QUESTION 2B. In which source files and/or functions will the code for the implementation of the sys_vtop system call be placed?

2pt In kernel.cc, as a case in syscall.

QUESTION 2C. When the kernel implementation for this system call starts running, what expression will hold the value of the va argument provided by the process?

1pt current->regs.reg_rdi

QUESTION 2D. Write the kernel implementation for this system call. You may want to refer to the vmiter interface. Document any assumptions you make. (Hint: Remember that the console is accessible to the process!)

2pt This code could go in syscall:

case SYSCALL_VTOP: {
    uintptr_t va = current->regs.reg_rdi;
    if (va >= MEMSIZE_VIRTUAL) {
        return -1;
    }
    vmiter it{current->pagetable, va};
    return it.user() ? it.pa() : -1;
}

QUESTION 2E. Give an example virtual address va where, in any process in any WeensyOS, sys_vtop(va) == va.

1pt The console virtual/physical address, CONSOLE_ADDR.

QUESTION 2F. In a correct WeensyOS, will sys_vtop ever return 0? Explain briefly.

1pt No. The 0 physical page is reserved and marked inaccessible in every page table.

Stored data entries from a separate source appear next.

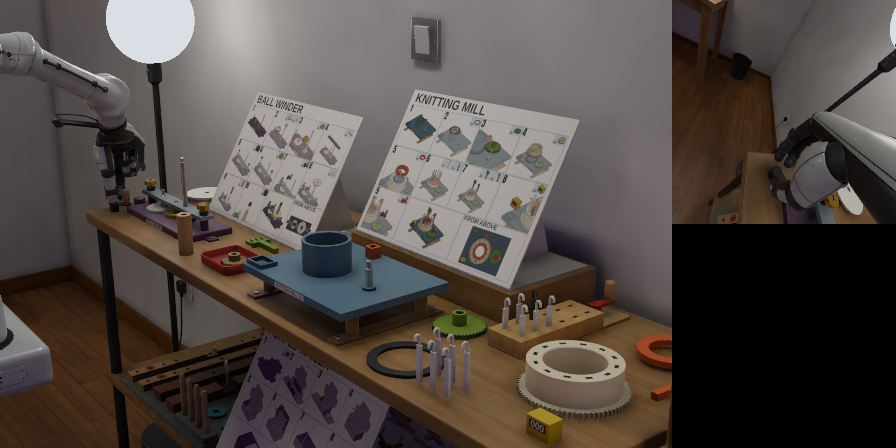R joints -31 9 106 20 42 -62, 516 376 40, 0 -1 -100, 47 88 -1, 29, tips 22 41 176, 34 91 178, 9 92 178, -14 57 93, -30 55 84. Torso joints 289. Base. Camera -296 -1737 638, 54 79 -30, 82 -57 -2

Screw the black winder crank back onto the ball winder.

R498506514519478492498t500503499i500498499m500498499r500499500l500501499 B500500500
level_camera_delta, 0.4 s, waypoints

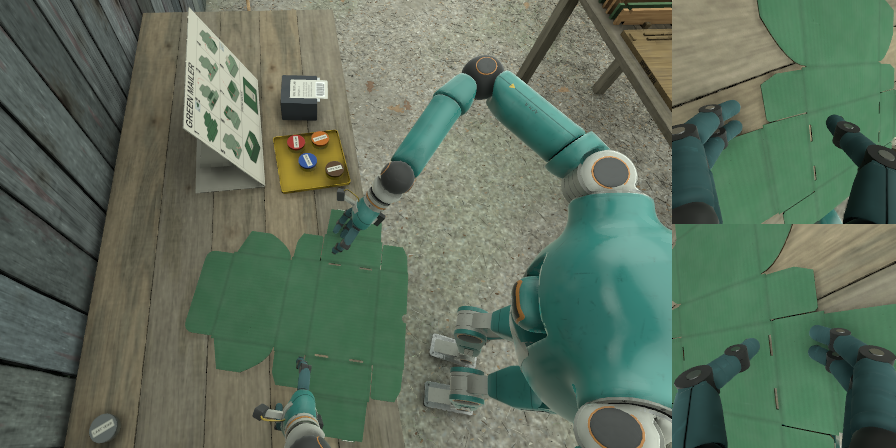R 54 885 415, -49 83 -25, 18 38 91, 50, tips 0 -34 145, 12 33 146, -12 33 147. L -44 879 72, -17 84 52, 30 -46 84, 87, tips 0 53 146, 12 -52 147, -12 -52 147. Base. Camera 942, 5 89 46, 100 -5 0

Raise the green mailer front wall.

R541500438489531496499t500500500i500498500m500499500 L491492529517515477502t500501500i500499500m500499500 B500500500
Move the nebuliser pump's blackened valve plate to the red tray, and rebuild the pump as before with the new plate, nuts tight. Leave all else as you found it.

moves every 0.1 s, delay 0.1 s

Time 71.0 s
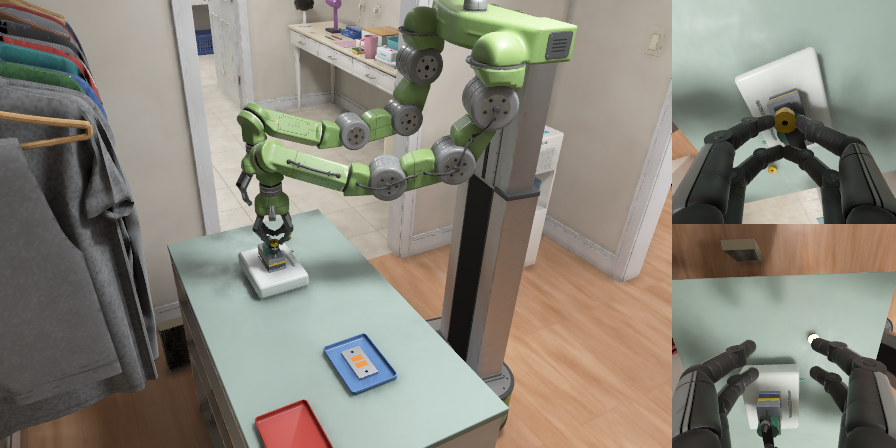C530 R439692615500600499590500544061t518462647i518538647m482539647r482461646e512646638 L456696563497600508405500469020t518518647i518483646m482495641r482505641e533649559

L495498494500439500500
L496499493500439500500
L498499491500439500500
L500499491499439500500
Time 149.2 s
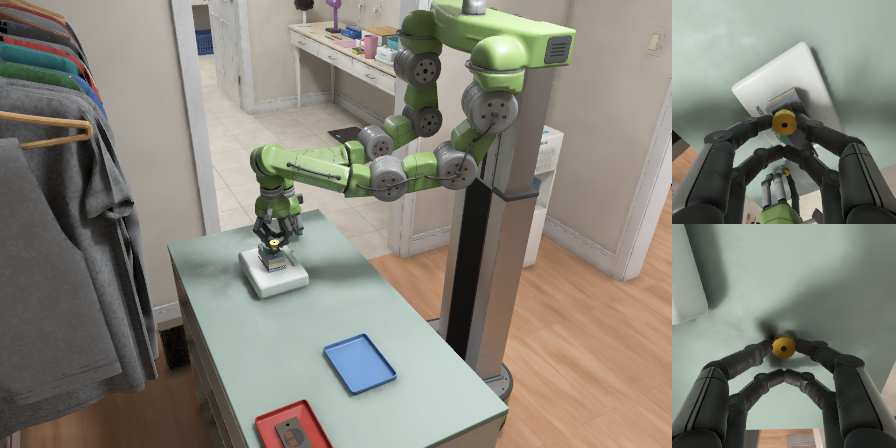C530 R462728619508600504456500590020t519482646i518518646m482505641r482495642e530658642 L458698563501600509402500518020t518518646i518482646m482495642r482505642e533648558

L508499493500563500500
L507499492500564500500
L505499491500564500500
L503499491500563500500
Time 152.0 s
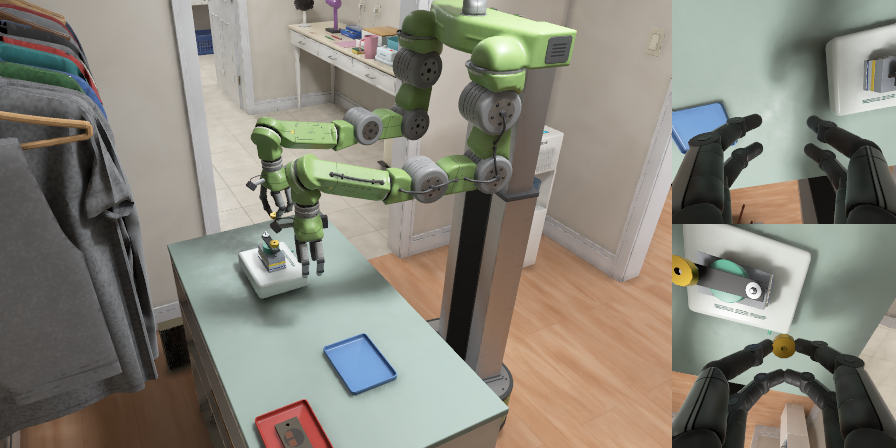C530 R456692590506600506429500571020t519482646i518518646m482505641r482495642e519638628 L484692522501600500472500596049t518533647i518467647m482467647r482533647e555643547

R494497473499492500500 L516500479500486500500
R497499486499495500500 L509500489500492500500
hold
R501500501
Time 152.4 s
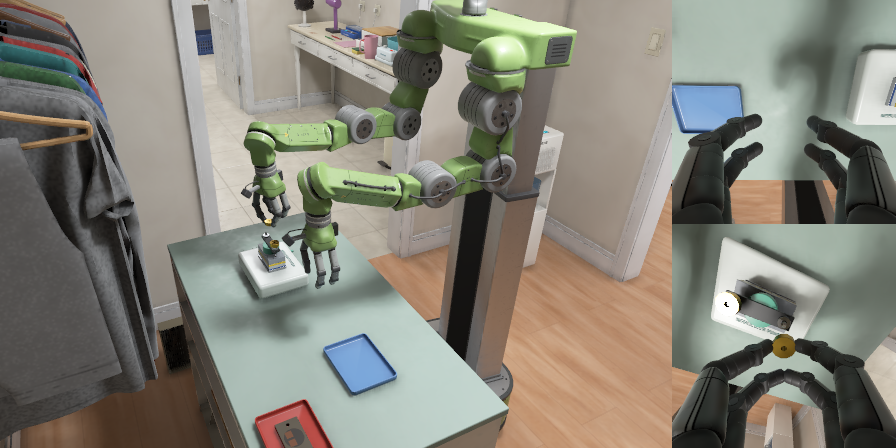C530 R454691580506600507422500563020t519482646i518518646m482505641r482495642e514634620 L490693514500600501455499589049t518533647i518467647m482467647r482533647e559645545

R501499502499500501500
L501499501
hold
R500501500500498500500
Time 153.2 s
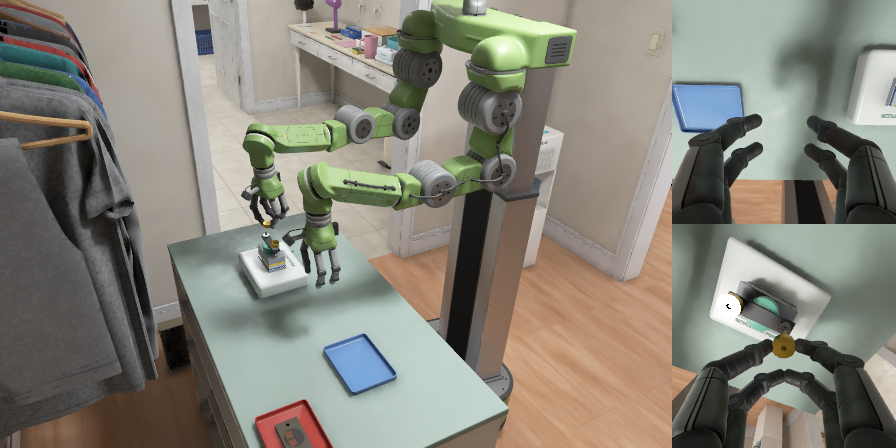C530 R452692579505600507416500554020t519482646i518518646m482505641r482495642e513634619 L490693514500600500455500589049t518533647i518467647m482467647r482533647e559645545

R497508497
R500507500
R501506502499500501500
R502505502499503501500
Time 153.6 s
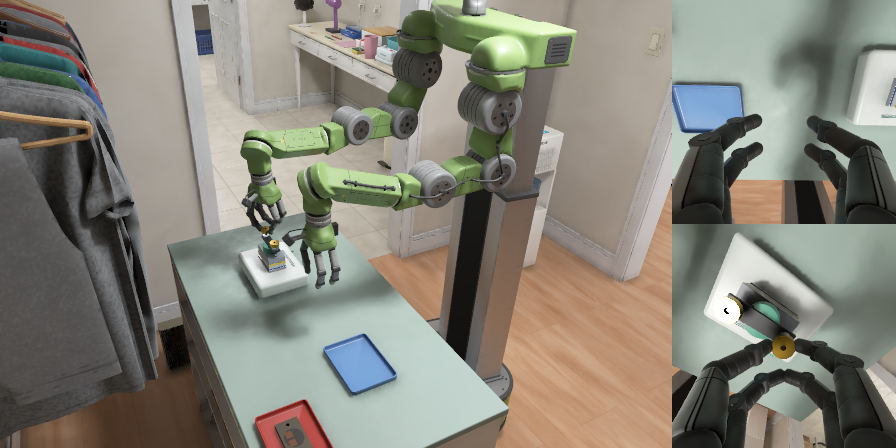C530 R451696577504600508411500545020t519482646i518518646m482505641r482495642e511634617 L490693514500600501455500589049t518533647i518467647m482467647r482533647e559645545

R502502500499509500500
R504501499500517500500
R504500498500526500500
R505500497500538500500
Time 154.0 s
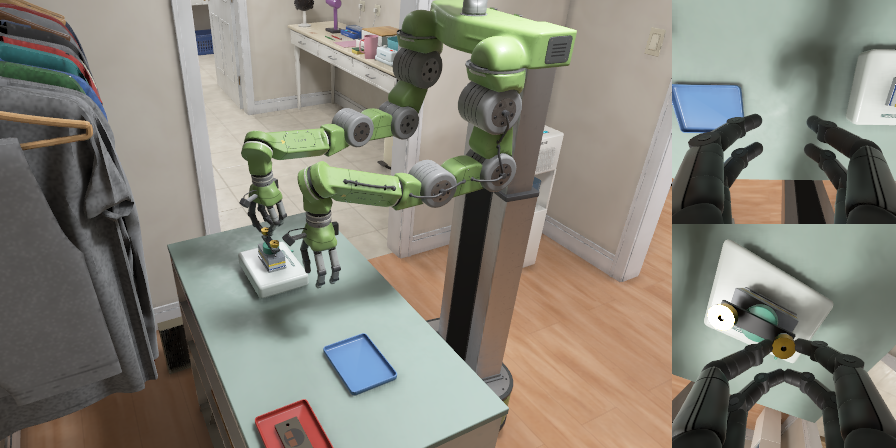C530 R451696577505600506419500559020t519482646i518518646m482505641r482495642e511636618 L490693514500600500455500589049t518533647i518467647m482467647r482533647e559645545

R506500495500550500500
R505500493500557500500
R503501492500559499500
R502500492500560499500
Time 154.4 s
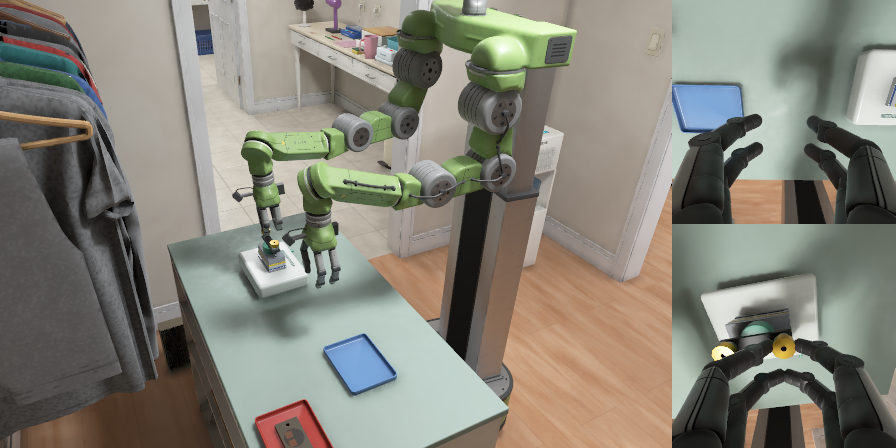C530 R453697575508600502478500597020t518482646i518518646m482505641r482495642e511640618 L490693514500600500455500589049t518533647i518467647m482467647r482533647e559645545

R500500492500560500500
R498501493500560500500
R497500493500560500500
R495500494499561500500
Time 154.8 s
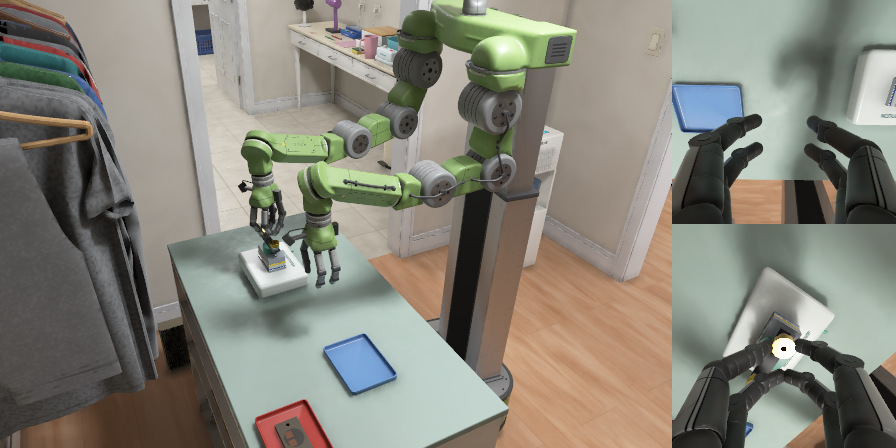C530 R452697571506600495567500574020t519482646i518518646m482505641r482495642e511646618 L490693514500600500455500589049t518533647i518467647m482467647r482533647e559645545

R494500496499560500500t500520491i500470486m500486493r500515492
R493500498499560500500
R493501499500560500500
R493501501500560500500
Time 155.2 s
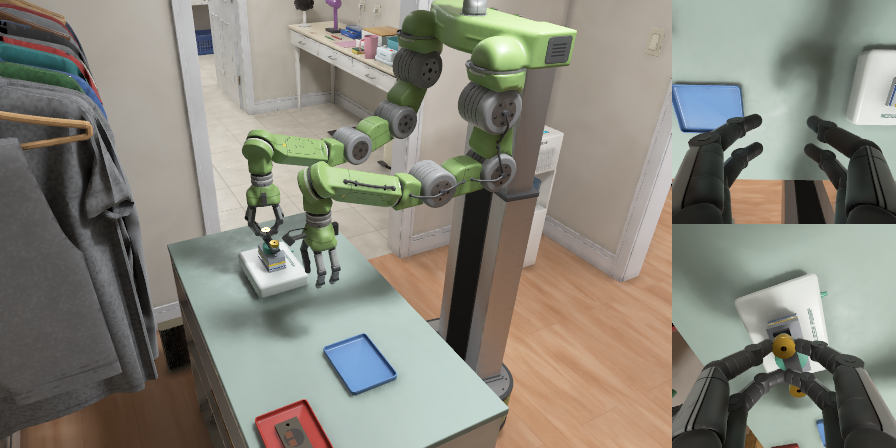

QUESTION 2G. Any correct implementation of sys_vtop will obey certain laws enforced by x86-64’s virtual memory hardware, as well as laws imposed by the WeensyOS design. These laws could be expressed as assertions and used to (partially) validate sys_vtop, as in this check_vtop function:

uintptr_t check_vtop(uintptr_t va) {
    uintptr_t pa = sys_vtop(va);
    if (pa == (uintptr_t) -1) {
        return pa;
    }
    // Example assertion: Most x86-64 processors only support up to
    // 48-bit-long physical addresses.
    assert(pa < 0x0001'0000'0000'0000UL); // hardware
    // YOUR ASSERTIONS HERE
    return pa;
}

Write more assertions that will always hold for a correct sys_vtop. Mark each assertion as hardware or Weensy, depending on if the law is true because of hardware or WeensyOS constraints. There are many valid assertions; for full credit, you’ll need at least one hardware assertion and two independent Weensy assertions. (Note that an assertion like “assert(A && B)” counts as two independent assertions.)

3pt

assert(pa >= 0x1000); // Weensy
assert(pa < MEMSIZE_PHYSICAL); // Weensy
assert((pa & 0xFFF) == (va & 0xFFF)); // hardware

QUESTION 2H. This WeensyOS kernel function tests whether a physical address pa is part of the memory used to represent a particular page table.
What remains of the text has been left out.